Another interesting point for further investigation is the use of several theoretical distributions. Then, the use of the suitability measure F and the value of the objective function J can be seen as the criteria according to which the selection of the suitable theoretical probability distribution can be done. Spiliotis and Papadopoulos 2017 have already studied a similar methodology in case of lognormal theoretical probability distribution. In general, the proposed methodology could be expanded based on the frequency factor method which includes also the proposed analysis based on the standardized variable Z for normal probability distribution.

As aforementioned in case that a significant fuzzy band is produced, then the first think will be the change of the theoretical pdf and this can be seen as the main challenge for further investigation. However, the use of new techniques of fuzzy regression should also be investigated. For instance, it could be investigated the use of more sophisticated objective functions which will contain both the centers and the widths of the fuzzy coefficients. Hence, a new objective function could try either to increase the possibility of equality between the observations and fuzzy intervals (Shakouri et al. 2017) or could incorporate simultaneously with the fuzzy spreads the sum of possibility grade in the objective function (Yabuuchi 2017). Alternatively, ideas from goal programming could be applied in order to reduce the impact of outliers (Kitsikoudis et al. 2016) and hence, the objective function is changed accordingly.

5 Concluding Remarks

A hybrid combination between the problem of coupling between the observed probabilities and the normal distribution with the aim of fuzzy linear regression analysis is proposed in this article. According to the proposed methodology, the exploitation of the empirical probability function can be achieved together with a fuzzy approach.

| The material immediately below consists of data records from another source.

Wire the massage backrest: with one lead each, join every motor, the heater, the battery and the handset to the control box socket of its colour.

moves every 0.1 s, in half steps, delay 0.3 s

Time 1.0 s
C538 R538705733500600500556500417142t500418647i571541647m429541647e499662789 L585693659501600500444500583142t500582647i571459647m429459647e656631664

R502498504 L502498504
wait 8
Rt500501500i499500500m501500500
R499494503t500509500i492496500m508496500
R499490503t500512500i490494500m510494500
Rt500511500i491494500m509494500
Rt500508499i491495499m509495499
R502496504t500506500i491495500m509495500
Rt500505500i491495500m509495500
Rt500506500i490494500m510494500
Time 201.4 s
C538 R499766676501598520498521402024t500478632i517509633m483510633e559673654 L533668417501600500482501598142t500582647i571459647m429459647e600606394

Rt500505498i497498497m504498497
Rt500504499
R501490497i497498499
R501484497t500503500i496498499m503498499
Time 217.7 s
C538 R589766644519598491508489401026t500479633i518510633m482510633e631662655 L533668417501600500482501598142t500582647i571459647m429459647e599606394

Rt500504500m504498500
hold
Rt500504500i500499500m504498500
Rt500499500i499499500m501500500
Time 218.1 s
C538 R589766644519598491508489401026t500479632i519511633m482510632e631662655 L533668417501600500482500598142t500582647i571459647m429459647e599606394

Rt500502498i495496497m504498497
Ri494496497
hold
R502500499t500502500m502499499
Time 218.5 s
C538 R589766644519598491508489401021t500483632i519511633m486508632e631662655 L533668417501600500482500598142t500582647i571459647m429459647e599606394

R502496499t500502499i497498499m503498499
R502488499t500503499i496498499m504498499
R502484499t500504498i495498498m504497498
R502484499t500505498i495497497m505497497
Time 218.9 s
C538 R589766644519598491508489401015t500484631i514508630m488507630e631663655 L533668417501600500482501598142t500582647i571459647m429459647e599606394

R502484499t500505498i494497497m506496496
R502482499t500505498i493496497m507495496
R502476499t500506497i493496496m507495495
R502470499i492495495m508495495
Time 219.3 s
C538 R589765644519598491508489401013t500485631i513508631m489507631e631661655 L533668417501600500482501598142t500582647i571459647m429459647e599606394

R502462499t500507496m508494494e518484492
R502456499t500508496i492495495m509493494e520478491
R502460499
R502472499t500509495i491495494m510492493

The key of the proposed methodology is the application of the fuzzy linear regression model of Tanaka in order to achieve a linear relation with fuzzy numbers as coefficients. In addition, based on the proposed fuzzy regression, the mean value and the standard deviation are determined as fuzzy coefficients.

Hence, the proposed innovative methodology provides the opportunity to achieve simultaneously a fuzzy assessment of the mean value and the standard deviation based on the solution of the fuzzy linear regression. In contrast, the application of the conventional crisp regression products crisp numbers as coefficients, which differ from the unbiased estimation of the mean value and the standard deviation. The proposed fuzzy estimation of the mean value and the standard deviation is desirable to include the unbiased estimation of the mean value and the standard deviation.

Indeed, the measure of the distance between the central values of the mean value and the standard deviation with the unbiased (usual statistical) estimations together with its fuzziness, are proposed also as measures of suitability in order to test the validation of the method and consequently the selected probability pdf.

Another interesting property of the proposed methodology is that the proposed fuzzy band includes all the data at least at some degree. In general, the proposed methodology improves the matching between the sample of the hydrological variable and the used probability distribution.